Where good things grow

Shady Grove Farm & Wellness Center

Sustainable by definition means able to be used without being completely used up or destroyed. Sustainable may well be today’s agriculture buzzword. The discussions about sustainability in relation to farming span the scope of simply adjusting lifestyles to conserve natural resources, to examining whether or not 100% sustainability is even achievable in an open system. Some of the factors that need to be brought into any discussion about sustainability are environmental degradation, the ever-changing climate, adjusting lifestyles to conserve natural resources and perhaps, most importantly, our consumption as a society. An argument could be made that if we are going to progress towards a sustainable paradigm we need to embrace aspects beyond simply where we get our vegetables.

Enter the Shady Grove Farm and Wellness Center operating since 2006. The farm sits back from State Route 22B on 40 acres of land, roughly half is devoted to farming and pasture the other half is for- est. Francisco Braun, one of the owners is also the manager/builder/ designer/farmer. His bride, Karen Bouchard-Braun manages the Wellness Center. Karen earned her Master’s degree in physical therapy in 1990 and had been exploring the relationship between the balance of body, mind and spirit in the promotion of overall wellness as a senior physical therapist at HCR Homecare. In addition to being a physical therapist she is a certified clinical neurological specialist and a clinical instructor.

Laying Down Roots

Both Karen and Francisco (also known as Chico) worked and travelled the country independently before planting their roots on what became their farm. Chico worked as a kayaker in Alaska prior to returning to the North Country. When I talked with him about his work adventures it was clear he really could be called an Adirondack Huck Finn. He has held over 100 jobs in varying capacities from kayaking to construction, farm hand to photographer. When I asked him if he objected to the term “jack of all trades” he humbly piped up with “master of none!”

When the couple bought their property it was all corn fields. Karen asked Chico to build her a house that felt like the outdoors and he did. The home sits on the banks of the Salmon River and is absolutely stunning. It is an open floor plan with bedrooms tucked into lofted corners. The walls are almost entirely glass and when you walk into the living room you really do feel like you are outdoors.

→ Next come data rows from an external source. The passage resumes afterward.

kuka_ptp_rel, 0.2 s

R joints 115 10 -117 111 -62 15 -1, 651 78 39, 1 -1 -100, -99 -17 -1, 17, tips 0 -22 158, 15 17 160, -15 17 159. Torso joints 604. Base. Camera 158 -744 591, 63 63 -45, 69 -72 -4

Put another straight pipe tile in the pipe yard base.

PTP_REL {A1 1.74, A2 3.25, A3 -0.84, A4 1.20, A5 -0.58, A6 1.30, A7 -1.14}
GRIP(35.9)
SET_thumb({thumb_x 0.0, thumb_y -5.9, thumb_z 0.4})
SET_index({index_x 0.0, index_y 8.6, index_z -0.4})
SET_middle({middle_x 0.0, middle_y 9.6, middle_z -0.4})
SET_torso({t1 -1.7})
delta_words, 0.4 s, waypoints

The Brauns knew they wanted control over their life and their food. They wanted to grow their own produce and raise their own meat. They soon realized that their farm could pro- vide for a small CSA and they now they offer full or half shares, eggs, meat and honey to members. Chico observed, “If I was going to raise one cow, I could just as easily raise 10; same for the pigs and chickens.

“As they listened to their community member the Brauns realized folks were receiving vegetables in their farm share baskets, but didn’t know what to do with them. That’s when Karen began hosting a series of workshop on cooking and canning that allowed her neighbors to make the most of their produce. The most recent workshop was on salad dressings and ways to dress all the fabulous greens that Mother Nature offers.

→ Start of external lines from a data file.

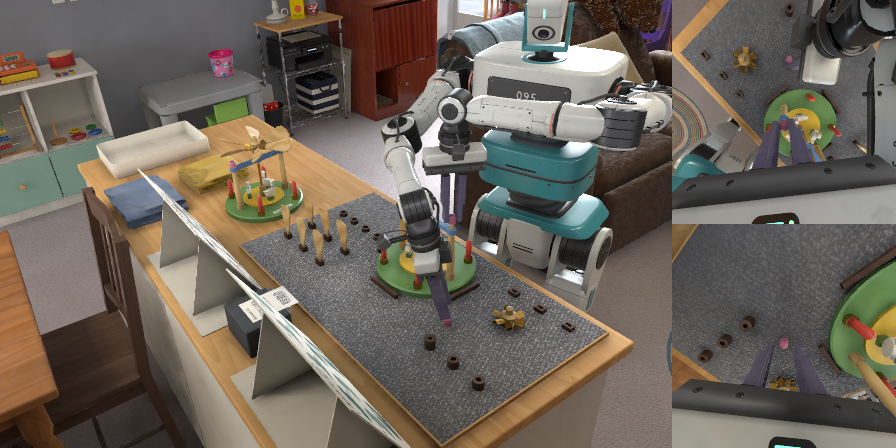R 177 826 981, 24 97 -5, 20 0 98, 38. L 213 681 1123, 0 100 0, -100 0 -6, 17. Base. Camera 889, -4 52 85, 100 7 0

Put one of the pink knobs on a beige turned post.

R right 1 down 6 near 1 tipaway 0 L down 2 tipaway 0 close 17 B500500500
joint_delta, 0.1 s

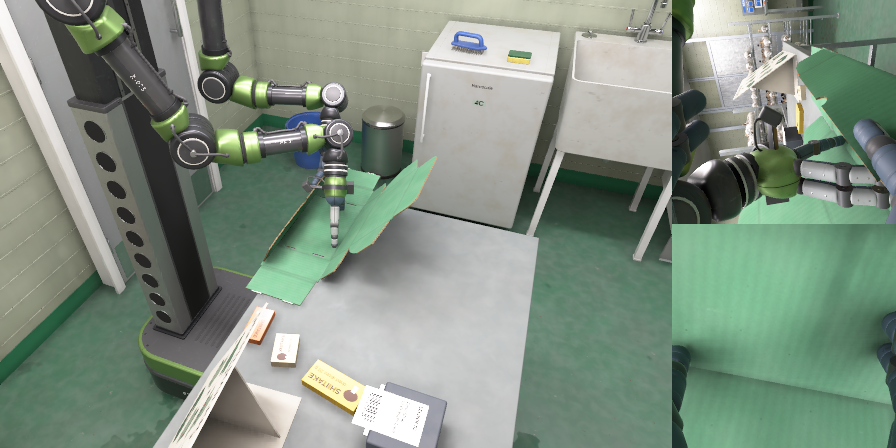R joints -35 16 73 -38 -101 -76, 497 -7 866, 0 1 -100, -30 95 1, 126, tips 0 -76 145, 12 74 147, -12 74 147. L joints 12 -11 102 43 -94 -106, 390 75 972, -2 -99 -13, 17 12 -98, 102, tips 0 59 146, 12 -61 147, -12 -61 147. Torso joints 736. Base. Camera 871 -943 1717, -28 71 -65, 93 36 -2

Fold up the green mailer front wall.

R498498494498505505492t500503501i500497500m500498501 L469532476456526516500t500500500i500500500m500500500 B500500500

Karen, who also wanted to facilitate wellness education for the community, now offers weekly yoga classes and monthly meditation at the farm. The couple is in the midst of renovating the loft over the barn and eventually Karen hopes to use the space to offer physical therapy and massage.

As I was winding up my interview with the Brauns, Mac Forrence of Forrence Orchards dropped by. As his dog hopped out of the truck and sniffed around the high grasses we all walked up to the lettuce field to harvest Mac’s supper. Forrence made sure to let me know that he believes Shady Grove has the best produce around. When a third-generation farmer has something to say about his salad, I listened.